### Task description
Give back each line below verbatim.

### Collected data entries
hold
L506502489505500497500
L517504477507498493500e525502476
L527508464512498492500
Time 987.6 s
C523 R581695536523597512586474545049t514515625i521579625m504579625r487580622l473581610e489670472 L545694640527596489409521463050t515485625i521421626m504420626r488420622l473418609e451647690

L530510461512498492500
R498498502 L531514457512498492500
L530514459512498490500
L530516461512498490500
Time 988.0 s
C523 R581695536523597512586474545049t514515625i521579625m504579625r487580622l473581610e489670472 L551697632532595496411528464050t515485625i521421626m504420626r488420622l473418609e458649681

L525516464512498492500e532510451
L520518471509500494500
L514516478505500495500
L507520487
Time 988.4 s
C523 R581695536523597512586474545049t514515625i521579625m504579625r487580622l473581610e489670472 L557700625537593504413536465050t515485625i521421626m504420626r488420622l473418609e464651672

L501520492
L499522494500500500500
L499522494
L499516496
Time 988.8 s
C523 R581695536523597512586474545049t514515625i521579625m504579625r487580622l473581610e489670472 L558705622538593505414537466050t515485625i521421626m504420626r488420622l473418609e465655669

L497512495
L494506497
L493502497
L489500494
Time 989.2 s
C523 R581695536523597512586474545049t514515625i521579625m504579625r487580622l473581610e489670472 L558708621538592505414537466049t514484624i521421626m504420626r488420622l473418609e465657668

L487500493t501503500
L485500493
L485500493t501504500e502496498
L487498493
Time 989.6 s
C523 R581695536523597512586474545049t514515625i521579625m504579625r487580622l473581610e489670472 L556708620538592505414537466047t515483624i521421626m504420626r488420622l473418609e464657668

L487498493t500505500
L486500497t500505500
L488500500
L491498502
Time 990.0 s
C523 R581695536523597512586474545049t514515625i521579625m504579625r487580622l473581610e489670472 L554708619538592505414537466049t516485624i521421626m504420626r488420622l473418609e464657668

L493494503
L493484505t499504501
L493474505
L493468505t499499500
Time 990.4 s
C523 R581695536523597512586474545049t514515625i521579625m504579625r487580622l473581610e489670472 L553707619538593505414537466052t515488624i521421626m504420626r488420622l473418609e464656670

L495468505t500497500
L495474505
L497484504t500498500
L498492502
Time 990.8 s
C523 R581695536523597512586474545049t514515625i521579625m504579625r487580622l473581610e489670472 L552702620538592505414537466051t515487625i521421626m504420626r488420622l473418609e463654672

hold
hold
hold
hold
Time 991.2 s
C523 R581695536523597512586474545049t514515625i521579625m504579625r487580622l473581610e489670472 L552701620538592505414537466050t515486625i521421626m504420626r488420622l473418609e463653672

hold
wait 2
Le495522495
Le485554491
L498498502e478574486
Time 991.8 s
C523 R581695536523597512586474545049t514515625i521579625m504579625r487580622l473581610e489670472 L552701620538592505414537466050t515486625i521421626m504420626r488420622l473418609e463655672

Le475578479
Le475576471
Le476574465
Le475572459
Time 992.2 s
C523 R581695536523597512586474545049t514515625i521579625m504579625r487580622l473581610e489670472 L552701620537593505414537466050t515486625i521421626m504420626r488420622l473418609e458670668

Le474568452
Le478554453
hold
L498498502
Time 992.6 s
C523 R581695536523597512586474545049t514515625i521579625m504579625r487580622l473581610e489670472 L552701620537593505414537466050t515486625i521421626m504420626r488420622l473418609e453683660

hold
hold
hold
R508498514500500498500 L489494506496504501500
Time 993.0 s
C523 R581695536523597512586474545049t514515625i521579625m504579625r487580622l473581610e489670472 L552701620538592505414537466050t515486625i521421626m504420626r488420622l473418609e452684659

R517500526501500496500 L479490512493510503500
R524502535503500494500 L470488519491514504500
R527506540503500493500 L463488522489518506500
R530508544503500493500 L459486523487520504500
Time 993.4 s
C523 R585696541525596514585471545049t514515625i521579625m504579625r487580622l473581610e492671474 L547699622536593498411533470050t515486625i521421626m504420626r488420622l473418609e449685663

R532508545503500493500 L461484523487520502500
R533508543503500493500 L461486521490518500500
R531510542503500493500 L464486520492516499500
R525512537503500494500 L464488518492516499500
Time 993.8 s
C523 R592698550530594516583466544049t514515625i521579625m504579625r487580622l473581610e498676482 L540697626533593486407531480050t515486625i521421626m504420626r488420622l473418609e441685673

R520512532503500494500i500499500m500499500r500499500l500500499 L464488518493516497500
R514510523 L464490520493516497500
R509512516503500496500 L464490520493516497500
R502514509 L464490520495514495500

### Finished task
hold
L506502489505500497500
L517504477507498493500e525502476
L527508464512498492500
Time 987.6 s
C523 R581695536523597512586474545049t514515625i521579625m504579625r487580622l473581610e489670472 L545694640527596489409521463050t515485625i521421626m504420626r488420622l473418609e451647690

L530510461512498492500
R498498502 L531514457512498492500
L530514459512498490500
L530516461512498490500
Time 988.0 s
C523 R581695536523597512586474545049t514515625i521579625m504579625r487580622l473581610e489670472 L551697632532595496411528464050t515485625i521421626m504420626r488420622l473418609e458649681

L525516464512498492500e532510451
L520518471509500494500
L514516478505500495500
L507520487
Time 988.4 s
C523 R581695536523597512586474545049t514515625i521579625m504579625r487580622l473581610e489670472 L557700625537593504413536465050t515485625i521421626m504420626r488420622l473418609e464651672

L501520492
L499522494500500500500
L499522494
L499516496
Time 988.8 s
C523 R581695536523597512586474545049t514515625i521579625m504579625r487580622l473581610e489670472 L558705622538593505414537466050t515485625i521421626m504420626r488420622l473418609e465655669

L497512495
L494506497
L493502497
L489500494
Time 989.2 s
C523 R581695536523597512586474545049t514515625i521579625m504579625r487580622l473581610e489670472 L558708621538592505414537466049t514484624i521421626m504420626r488420622l473418609e465657668

L487500493t501503500
L485500493
L485500493t501504500e502496498
L487498493
Time 989.6 s
C523 R581695536523597512586474545049t514515625i521579625m504579625r487580622l473581610e489670472 L556708620538592505414537466047t515483624i521421626m504420626r488420622l473418609e464657668

L487498493t500505500
L486500497t500505500
L488500500
L491498502
Time 990.0 s
C523 R581695536523597512586474545049t514515625i521579625m504579625r487580622l473581610e489670472 L554708619538592505414537466049t516485624i521421626m504420626r488420622l473418609e464657668

L493494503
L493484505t499504501
L493474505
L493468505t499499500
Time 990.4 s
C523 R581695536523597512586474545049t514515625i521579625m504579625r487580622l473581610e489670472 L553707619538593505414537466052t515488624i521421626m504420626r488420622l473418609e464656670

L495468505t500497500
L495474505
L497484504t500498500
L498492502
Time 990.8 s
C523 R581695536523597512586474545049t514515625i521579625m504579625r487580622l473581610e489670472 L552702620538592505414537466051t515487625i521421626m504420626r488420622l473418609e463654672

hold
hold
hold
hold
Time 991.2 s
C523 R581695536523597512586474545049t514515625i521579625m504579625r487580622l473581610e489670472 L552701620538592505414537466050t515486625i521421626m504420626r488420622l473418609e463653672

hold
wait 2
Le495522495
Le485554491
L498498502e478574486
Time 991.8 s
C523 R581695536523597512586474545049t514515625i521579625m504579625r487580622l473581610e489670472 L552701620538592505414537466050t515486625i521421626m504420626r488420622l473418609e463655672

Le475578479
Le475576471
Le476574465
Le475572459
Time 992.2 s
C523 R581695536523597512586474545049t514515625i521579625m504579625r487580622l473581610e489670472 L552701620537593505414537466050t515486625i521421626m504420626r488420622l473418609e458670668

Le474568452
Le478554453
hold
L498498502
Time 992.6 s
C523 R581695536523597512586474545049t514515625i521579625m504579625r487580622l473581610e489670472 L552701620537593505414537466050t515486625i521421626m504420626r488420622l473418609e453683660

hold
hold
hold
R508498514500500498500 L489494506496504501500
Time 993.0 s
C523 R581695536523597512586474545049t514515625i521579625m504579625r487580622l473581610e489670472 L552701620538592505414537466050t515486625i521421626m504420626r488420622l473418609e452684659

R517500526501500496500 L479490512493510503500
R524502535503500494500 L470488519491514504500
R527506540503500493500 L463488522489518506500
R530508544503500493500 L459486523487520504500
Time 993.4 s
C523 R585696541525596514585471545049t514515625i521579625m504579625r487580622l473581610e492671474 L547699622536593498411533470050t515486625i521421626m504420626r488420622l473418609e449685663

R532508545503500493500 L461484523487520502500
R533508543503500493500 L461486521490518500500
R531510542503500493500 L464486520492516499500
R525512537503500494500 L464488518492516499500
Time 993.8 s
C523 R592698550530594516583466544049t514515625i521579625m504579625r487580622l473581610e498676482 L540697626533593486407531480050t515486625i521421626m504420626r488420622l473418609e441685673

R520512532503500494500i500499500m500499500r500499500l500500499 L464488518493516497500
R514510523 L464490520493516497500
R509512516503500496500 L464490520493516497500
R502514509 L464490520495514495500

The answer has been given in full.